Saat bicara gender, lowongan kerja lebih berdampak terhadap perempuan ketimbang laki-laki. Hewlett Packard menemukan laki-laki akan mendaftarkan diri untuk sebuah posisi ketika yakin memenuhi 60 persen kualifikasi, sedangkan perempuan cenderung memastikan mereka 100 persen sesuai dengan persyaratan. Konsekuensinya tentu saja jumlah pekerja perempuan di suatu posisi bisa jomplang dibandingkan laki-laki.

Iklan

“Misalnya, fifty-fifty atau kebanyakan job desc aku enggak bisa, aku enggak akan apply walau role-nya Writer atau Copywriter,” kata Stella. “Takutnya kalau aku apply, yang mereka butuhkan aku enggak bisa provide. Aku akan apply kalau merasa bisa ngerjain itu.”
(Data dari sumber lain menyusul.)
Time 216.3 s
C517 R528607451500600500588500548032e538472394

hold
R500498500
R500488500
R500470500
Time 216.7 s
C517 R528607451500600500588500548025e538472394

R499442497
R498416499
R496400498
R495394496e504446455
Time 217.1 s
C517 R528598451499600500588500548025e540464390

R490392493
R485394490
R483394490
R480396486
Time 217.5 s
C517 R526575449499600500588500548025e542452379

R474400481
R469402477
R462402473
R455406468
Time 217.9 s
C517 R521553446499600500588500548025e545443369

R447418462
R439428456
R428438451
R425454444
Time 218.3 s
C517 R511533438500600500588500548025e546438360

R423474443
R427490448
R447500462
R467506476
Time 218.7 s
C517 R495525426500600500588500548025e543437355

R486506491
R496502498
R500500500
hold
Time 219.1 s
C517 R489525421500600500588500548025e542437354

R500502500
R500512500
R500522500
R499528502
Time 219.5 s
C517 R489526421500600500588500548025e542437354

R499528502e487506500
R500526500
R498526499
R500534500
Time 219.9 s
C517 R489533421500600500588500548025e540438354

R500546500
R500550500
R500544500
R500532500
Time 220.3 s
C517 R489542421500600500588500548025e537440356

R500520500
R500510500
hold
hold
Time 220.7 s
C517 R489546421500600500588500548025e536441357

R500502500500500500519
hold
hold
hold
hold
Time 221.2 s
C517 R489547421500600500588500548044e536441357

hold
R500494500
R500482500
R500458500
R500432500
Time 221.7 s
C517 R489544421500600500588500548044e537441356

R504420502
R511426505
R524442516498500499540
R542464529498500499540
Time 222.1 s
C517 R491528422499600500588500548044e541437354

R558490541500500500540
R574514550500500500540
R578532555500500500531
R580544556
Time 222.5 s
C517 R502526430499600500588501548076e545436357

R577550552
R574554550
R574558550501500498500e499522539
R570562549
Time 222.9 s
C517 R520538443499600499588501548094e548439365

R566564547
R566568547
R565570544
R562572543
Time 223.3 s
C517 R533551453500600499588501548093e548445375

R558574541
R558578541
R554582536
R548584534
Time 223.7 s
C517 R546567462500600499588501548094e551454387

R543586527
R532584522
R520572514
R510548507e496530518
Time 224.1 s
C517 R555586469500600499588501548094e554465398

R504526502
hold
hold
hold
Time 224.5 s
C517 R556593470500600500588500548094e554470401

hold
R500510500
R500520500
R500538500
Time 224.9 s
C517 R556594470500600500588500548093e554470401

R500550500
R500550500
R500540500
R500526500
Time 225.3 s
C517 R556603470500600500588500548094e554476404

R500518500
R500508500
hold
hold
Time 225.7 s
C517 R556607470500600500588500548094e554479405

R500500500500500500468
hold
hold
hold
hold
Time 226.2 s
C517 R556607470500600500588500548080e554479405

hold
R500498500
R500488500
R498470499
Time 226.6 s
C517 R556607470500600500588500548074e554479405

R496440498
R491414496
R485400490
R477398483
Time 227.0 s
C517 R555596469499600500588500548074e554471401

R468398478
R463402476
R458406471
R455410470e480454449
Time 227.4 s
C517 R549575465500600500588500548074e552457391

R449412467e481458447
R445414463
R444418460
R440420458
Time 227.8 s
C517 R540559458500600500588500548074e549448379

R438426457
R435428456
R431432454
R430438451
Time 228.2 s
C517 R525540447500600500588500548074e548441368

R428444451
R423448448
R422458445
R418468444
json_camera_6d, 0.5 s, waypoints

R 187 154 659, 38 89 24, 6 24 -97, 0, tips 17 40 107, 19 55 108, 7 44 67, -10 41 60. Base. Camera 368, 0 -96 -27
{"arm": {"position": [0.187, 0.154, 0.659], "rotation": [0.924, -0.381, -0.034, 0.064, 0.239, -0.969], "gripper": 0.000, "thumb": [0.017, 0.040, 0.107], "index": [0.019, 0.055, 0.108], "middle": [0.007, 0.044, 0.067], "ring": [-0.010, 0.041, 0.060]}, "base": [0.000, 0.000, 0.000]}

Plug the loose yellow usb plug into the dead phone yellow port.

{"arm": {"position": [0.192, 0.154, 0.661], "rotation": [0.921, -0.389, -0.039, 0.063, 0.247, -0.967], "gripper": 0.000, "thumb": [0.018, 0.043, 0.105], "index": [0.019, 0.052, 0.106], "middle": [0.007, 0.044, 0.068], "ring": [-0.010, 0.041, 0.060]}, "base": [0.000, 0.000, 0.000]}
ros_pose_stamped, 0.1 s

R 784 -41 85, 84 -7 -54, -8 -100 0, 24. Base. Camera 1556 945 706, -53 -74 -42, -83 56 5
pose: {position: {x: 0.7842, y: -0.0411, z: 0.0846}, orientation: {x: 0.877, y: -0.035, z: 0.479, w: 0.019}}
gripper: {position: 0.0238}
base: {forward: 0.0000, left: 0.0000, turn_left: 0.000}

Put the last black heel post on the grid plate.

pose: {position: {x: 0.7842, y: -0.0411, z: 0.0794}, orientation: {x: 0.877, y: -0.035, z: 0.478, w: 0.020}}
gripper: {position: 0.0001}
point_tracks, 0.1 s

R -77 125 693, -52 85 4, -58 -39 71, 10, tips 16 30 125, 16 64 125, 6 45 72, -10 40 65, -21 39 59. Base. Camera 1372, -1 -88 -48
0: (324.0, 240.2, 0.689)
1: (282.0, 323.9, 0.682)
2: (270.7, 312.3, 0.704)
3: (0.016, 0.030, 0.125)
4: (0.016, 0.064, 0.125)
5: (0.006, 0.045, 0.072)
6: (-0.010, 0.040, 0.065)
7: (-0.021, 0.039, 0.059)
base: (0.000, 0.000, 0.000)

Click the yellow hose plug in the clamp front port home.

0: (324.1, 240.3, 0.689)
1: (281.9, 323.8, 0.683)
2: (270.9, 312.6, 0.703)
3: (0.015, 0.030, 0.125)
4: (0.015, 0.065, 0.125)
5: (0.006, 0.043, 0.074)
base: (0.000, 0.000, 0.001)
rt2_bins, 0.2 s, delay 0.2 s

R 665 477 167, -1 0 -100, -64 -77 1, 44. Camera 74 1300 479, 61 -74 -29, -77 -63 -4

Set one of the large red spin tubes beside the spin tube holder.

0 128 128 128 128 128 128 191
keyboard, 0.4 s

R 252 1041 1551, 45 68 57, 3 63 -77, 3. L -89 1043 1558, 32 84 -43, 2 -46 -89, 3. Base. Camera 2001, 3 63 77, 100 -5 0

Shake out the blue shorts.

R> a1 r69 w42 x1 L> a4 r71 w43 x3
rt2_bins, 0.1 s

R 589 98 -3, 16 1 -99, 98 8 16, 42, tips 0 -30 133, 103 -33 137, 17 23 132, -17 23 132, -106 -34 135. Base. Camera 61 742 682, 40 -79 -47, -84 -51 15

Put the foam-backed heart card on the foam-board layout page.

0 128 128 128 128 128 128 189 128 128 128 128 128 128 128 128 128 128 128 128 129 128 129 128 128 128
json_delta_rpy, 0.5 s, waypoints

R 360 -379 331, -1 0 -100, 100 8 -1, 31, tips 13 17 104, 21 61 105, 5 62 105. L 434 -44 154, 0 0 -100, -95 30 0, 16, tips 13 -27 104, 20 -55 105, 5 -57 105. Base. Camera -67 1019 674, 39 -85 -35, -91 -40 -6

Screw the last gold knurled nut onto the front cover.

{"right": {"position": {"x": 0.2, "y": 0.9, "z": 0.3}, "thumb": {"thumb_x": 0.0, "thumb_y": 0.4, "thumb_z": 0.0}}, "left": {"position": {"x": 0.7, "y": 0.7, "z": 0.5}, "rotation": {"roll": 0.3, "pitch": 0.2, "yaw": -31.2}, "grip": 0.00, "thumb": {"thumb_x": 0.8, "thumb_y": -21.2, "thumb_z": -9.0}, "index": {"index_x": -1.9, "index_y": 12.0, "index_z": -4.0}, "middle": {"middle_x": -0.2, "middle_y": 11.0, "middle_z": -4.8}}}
Tetapi, bahkan sebelum berbicara tentang kapabilitas melakukan pekerjaan ketika diterima, dia mengaku tetap mempertimbangkan kemungkinan tidak dipanggil wawancara, karena apa yang dia deskripsikan lewat resume tidak seluruhnya cocok dengan persyaratan. 

“Jadi, pas aku apply, aku bisa prediksi aku akan dipanggil [wawancara] atau enggak,” lanjutnya.

Cindy pun punya keyakinan yang sama. “Kalau katakanlah dari lima persyaratan gue enggak bisa memenuhi dua aja, gue langsung skip karena pasti percuma ngasih lamaran, enggak akan diundang interviu juga. Apalagi kalau yang dicari kudu bisa ini-itu, yang menurut gue gila, elo bisa kasih gaji berapa? Kerjaan dua atau tiga orang, tapi elo mau digarap satu orang aja,” ujarnya.

Bagi pencari kerja, Samuel mendorong agar mereka tidak putus asa ketika mendapati diri berada dalam situasi ini. Pilihannya adalah antara tetap percaya diri untuk melamar atau mencari lowongan lain. Tidak diterima oleh suatu entitas pemberi kerja tidak lantas menjadikan seseorang sebagai manusia gagal.

“Kalau kamu cari kerja, kalau enggak lolos juga enggak apa-apa lho,” kata dia. “Bisa jadi karena memang enggak cocok.”

Sementar untuk praktisi HRD lain agar terhindar dari olok-olok netizen karena dianggap mencari calon karyawan palugada (atau malah diejek “pencari romusha”), Samuel menyarankan perlunya memperluas wawasan dan meningkatkan komunikasi dengan user.

“Dia harus paham dulu apa yang dicari sama user, baru dia bisa bilang ‘iya ada orang kayak gitu gue bisa cariin’ atau ‘enggak, elo ngawur, enggak ada manusia sehebat itu’,” tandasnya.